The Aussie Way - Part 4

The longer I spend in Australia the harder it is to spot the differences because I get used to things and before I know it they are familiar to me. Still, a few things have been obvious recently. Here is part 4 of my Aussie Way series. 

Electronic Funds Transfer at Point of Sale technology is essentially the ability to pay for something with a card rather than cash. It’s a credit card machine. This in itself is not new to me, other than the name, I have not been living under a rock for the last few years! However, when you pay with a card in Australia you are asked to choose between accounts, cheque, savings or credit. I feel very virtuous saying savings, but it is really just your current account. In the UK you are not asked to differentiate, the money is either there or it isn’t.

Despite Australia historically being more connected to Britain than America there are lots of Americanisms around. One obvious one is that businesses often market themselves with phone numbers displayed as words. ‘1300 Evergreen’ is one I saw recently, for example. Most Australian towns are very young, compared to European towns anyway, so the architecture is all fairly square. There are of course some beautiful buildings, but for the most part Australia is the land of square high streets. One very cool feature is an overhang at the front of shops. It is a useful shelter when it is hot and also when it is pouring with rain!

Kalgoorlie shopfronts

Keeping cool
Buildings are designed to keep the Australian sun out. For large parts of the year this is a very worthwhile exercise, but living on the south coast of WA, we have a significant winter where night time temperatures hover between 3 and 8 degrees centigrade for four months of the year, which to my mind is cold enough to warrant some central heating and double glazing, and yet most of the buildings have neither. They are all designed to be cool (or just plain cold!) 
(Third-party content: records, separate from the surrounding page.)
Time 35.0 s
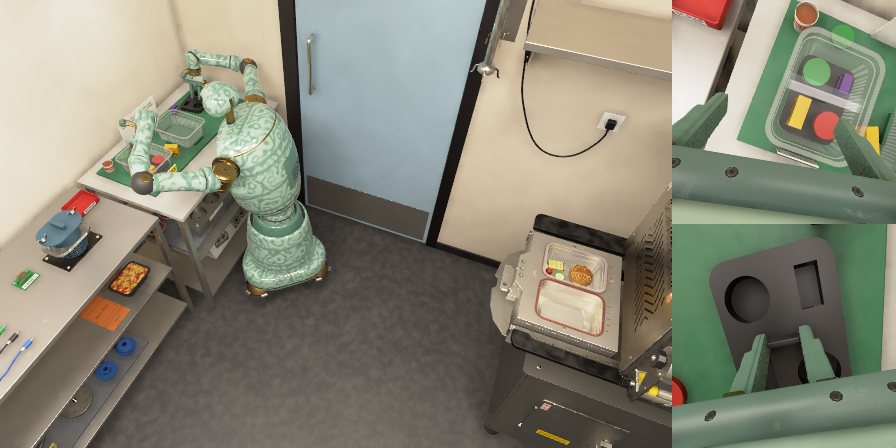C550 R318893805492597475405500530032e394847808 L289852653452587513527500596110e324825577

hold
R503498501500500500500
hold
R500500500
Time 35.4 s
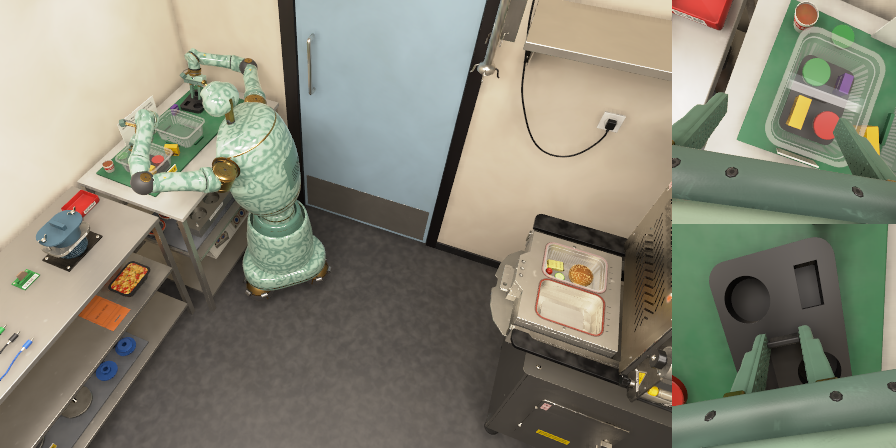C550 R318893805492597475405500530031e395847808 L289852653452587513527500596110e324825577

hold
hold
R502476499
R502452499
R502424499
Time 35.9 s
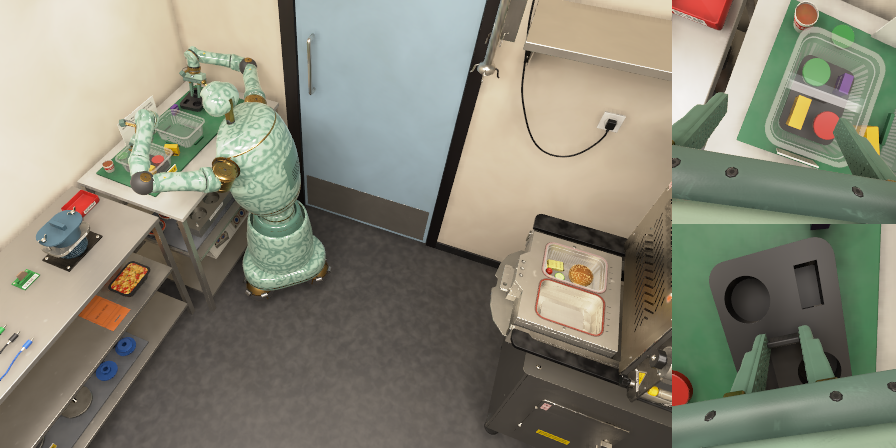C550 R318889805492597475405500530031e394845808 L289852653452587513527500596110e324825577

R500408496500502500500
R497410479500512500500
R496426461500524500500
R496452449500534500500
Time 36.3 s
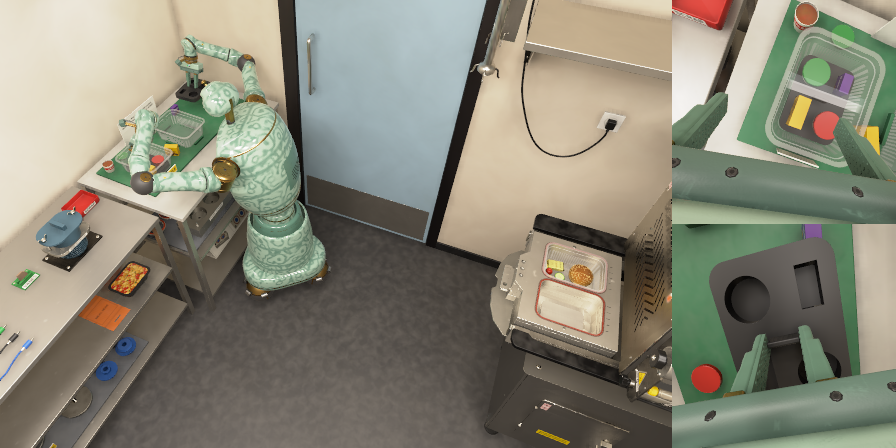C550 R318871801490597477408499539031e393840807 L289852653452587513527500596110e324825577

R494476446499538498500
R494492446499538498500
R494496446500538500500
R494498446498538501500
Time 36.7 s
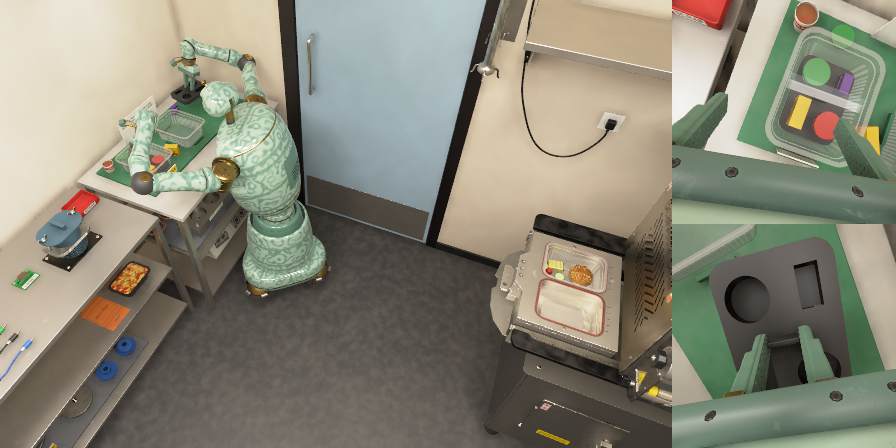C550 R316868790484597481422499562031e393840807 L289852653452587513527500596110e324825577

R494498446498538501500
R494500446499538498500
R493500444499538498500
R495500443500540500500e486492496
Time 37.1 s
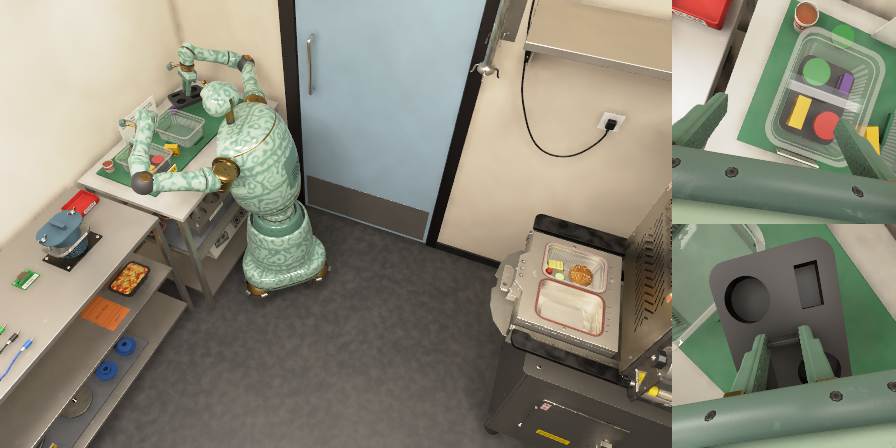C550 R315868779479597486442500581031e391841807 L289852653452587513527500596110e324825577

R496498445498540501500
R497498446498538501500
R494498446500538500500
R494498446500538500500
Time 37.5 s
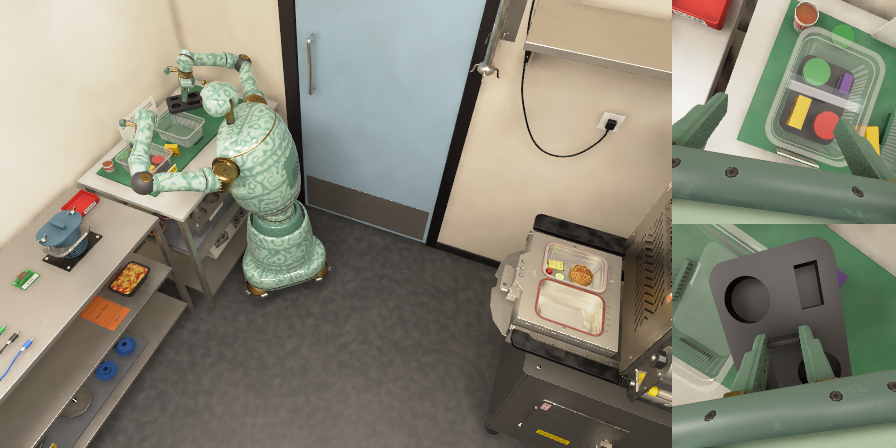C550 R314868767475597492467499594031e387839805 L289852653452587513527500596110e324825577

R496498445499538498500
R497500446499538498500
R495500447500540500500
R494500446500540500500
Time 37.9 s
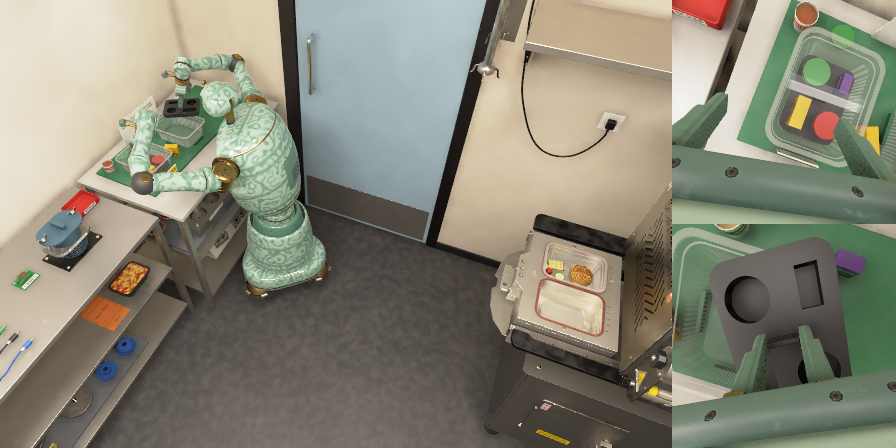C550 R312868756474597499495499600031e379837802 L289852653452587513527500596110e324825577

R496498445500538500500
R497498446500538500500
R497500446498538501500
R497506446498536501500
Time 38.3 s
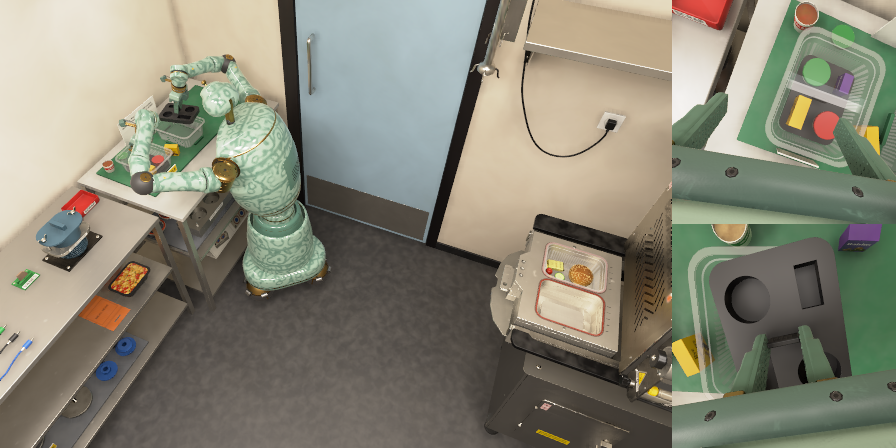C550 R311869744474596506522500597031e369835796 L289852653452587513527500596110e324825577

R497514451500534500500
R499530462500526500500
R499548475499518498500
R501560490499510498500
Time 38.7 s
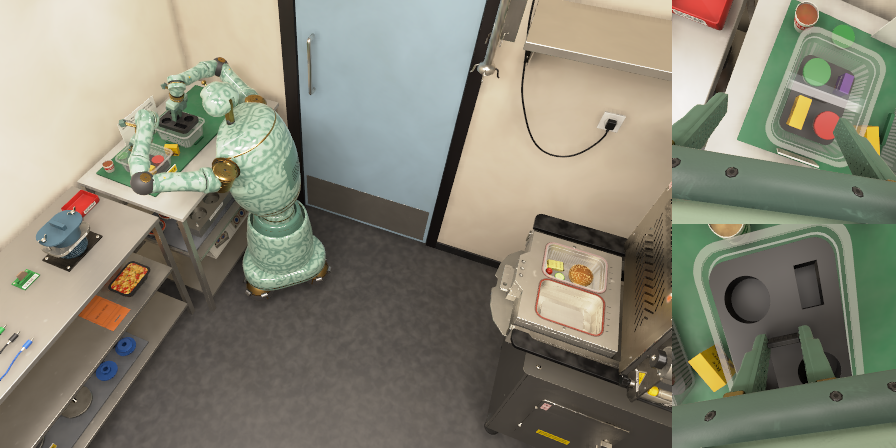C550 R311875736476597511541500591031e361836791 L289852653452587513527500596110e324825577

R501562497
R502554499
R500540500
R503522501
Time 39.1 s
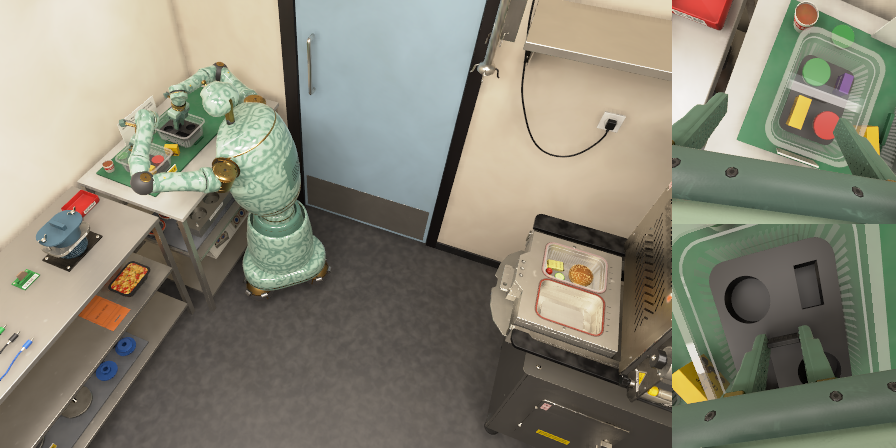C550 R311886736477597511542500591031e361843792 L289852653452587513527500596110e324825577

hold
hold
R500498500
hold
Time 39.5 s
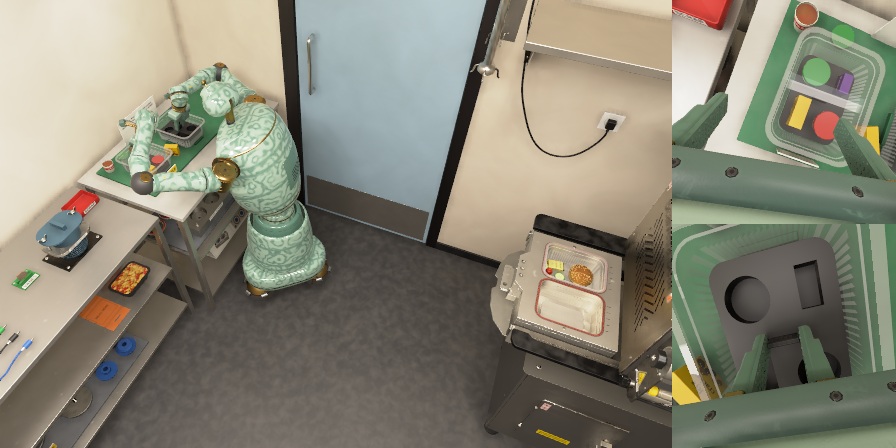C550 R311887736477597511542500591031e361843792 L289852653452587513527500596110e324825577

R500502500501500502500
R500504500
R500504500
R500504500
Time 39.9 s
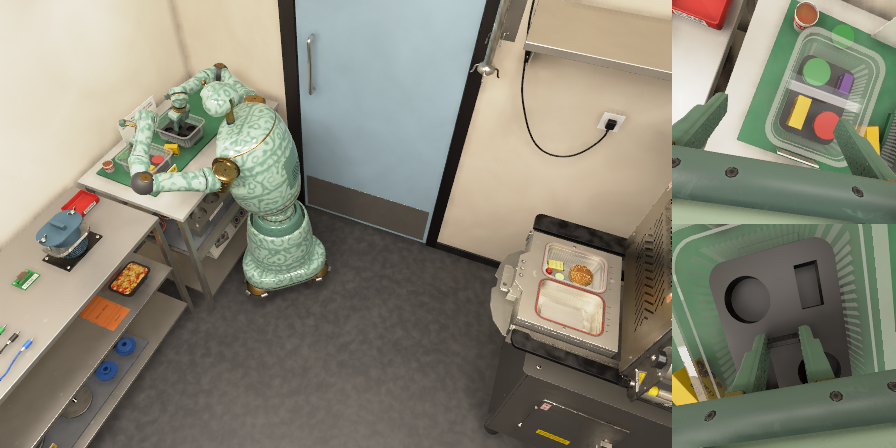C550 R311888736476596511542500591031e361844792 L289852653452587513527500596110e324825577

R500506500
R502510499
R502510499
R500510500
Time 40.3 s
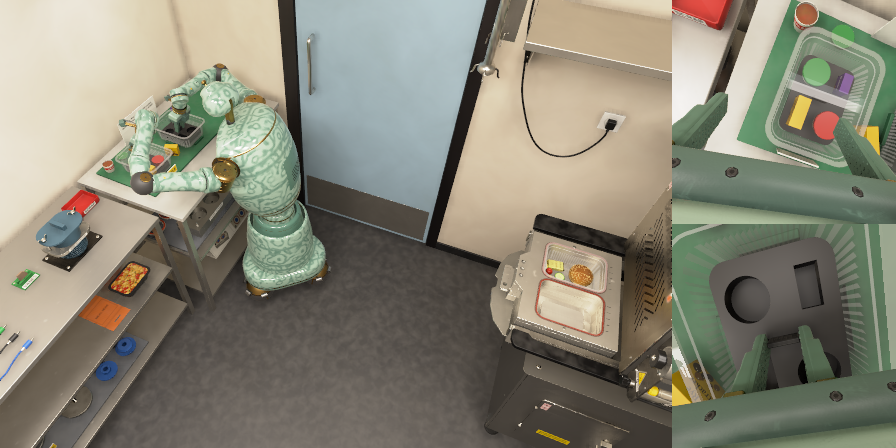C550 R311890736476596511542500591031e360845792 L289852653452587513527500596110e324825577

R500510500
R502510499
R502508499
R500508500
Sunfried clothes pegs do not last long

The Sun
Australia is a lot sunnier most of the time than Europe. The average winter day here beats the socks off one in Europe. The sun is a lot stronger here too, so from a young age Australians are encouraged to always wear a hat and to befriend the suncream early. I have got into the habit of hanging the laundry out inside out because otherwise clothes fade and lose their colour. I keep buying clothes pegs too as the sun makes them brittle and they frequently snap in two. I wasn’t expecting that.

What differences have you noticed when you have moved overseas?